Bjork: Utopia (One Little Indian)
Bjork returns with an ethereal fairy tale made for the electronically optimistic
Released Nov 23rd, 2017 via One Little Independent / By Ian Stanley

Noticeably Utopia doesn’t have any prominent yelps, hollers or vocal bites on it. It is a consistent album with very little manic flying about it. Instead, this latest effort is filled with flutes, strings, bright sweeping vocal whooshes and idealism.
Optimism shines through on lyrics such as 'break the chain of the fuck ups of the fathers' and songs like Blissing Me which even though slow and reflective in tone, is 'celebrating on a vibrancy'. And the music itself is brighter and cleaner in tone. Even some of the haunting vibes from choir backing vocal is removed by the positivity.
Single The Gate is a fine example of this. The sound is so clean it is almost underwater, while the running line is about I care for you, it isn’t so much a longing. It's a mutual agreement between the writer the person being addressed. The theme of protection through love is used in a few of the songs and it is so warm.

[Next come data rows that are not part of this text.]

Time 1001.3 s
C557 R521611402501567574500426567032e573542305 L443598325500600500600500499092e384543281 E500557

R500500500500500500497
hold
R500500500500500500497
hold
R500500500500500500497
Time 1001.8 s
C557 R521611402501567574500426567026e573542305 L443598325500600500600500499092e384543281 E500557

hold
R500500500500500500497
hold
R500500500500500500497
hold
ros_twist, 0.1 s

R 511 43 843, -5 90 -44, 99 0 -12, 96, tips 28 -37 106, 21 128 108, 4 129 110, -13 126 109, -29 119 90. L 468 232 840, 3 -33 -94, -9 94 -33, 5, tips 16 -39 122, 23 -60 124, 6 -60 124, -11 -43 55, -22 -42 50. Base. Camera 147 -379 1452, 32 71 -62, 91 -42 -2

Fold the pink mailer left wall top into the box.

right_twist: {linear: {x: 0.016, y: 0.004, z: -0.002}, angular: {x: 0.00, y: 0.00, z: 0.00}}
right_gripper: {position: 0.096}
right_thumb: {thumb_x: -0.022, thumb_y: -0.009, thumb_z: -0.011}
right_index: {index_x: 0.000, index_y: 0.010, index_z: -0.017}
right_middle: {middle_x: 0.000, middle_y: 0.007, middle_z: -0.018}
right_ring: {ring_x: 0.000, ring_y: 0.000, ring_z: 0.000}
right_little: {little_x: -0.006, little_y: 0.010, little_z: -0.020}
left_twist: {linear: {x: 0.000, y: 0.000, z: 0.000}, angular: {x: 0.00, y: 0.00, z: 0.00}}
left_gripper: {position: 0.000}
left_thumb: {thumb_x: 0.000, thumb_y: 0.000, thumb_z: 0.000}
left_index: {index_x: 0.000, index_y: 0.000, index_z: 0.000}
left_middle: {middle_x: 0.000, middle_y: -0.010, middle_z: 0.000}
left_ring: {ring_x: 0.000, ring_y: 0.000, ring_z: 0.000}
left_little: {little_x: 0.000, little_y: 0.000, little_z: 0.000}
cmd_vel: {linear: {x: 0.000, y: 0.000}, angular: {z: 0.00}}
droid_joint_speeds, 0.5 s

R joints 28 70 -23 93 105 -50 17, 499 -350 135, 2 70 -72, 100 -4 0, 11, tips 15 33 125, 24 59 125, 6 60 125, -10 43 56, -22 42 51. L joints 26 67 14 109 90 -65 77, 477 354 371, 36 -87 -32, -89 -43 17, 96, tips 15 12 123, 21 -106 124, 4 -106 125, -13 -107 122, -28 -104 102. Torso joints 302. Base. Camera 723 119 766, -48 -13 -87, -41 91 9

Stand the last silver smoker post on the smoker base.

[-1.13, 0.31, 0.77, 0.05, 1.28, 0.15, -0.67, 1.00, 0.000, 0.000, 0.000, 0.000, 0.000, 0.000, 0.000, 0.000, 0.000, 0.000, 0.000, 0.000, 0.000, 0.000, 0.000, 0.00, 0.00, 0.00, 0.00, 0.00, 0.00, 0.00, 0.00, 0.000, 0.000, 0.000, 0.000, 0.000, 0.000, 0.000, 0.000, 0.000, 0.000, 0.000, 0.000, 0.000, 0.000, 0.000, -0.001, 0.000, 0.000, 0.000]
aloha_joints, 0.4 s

Bjork's Utopia is idealism, but it is a twisted idealism. Within it the singer lists almost twee qualities such as exchanging MP3s as well as dreamed qualities like hearing someone with the same voice, or seeing someone with the same beard and being literally five minutes away from love as in Features Creatures. It is a fairy tale born from the mind of Bjork, the kind of party you'd want to be invited to.
As with every album by Gudmundsdottir there are going to be certain patches that really catch, or certain samples that really stick and eventually it will grow on a subconscious. However, for this album, it is the overall sentiment and the calming sense that makes listening to this feel like an ethereal fairy tale made for the electronically optimistic. Utopia is an album which Bjork has twisted in her journey, but kept the mix that makes an album unmistakably hers.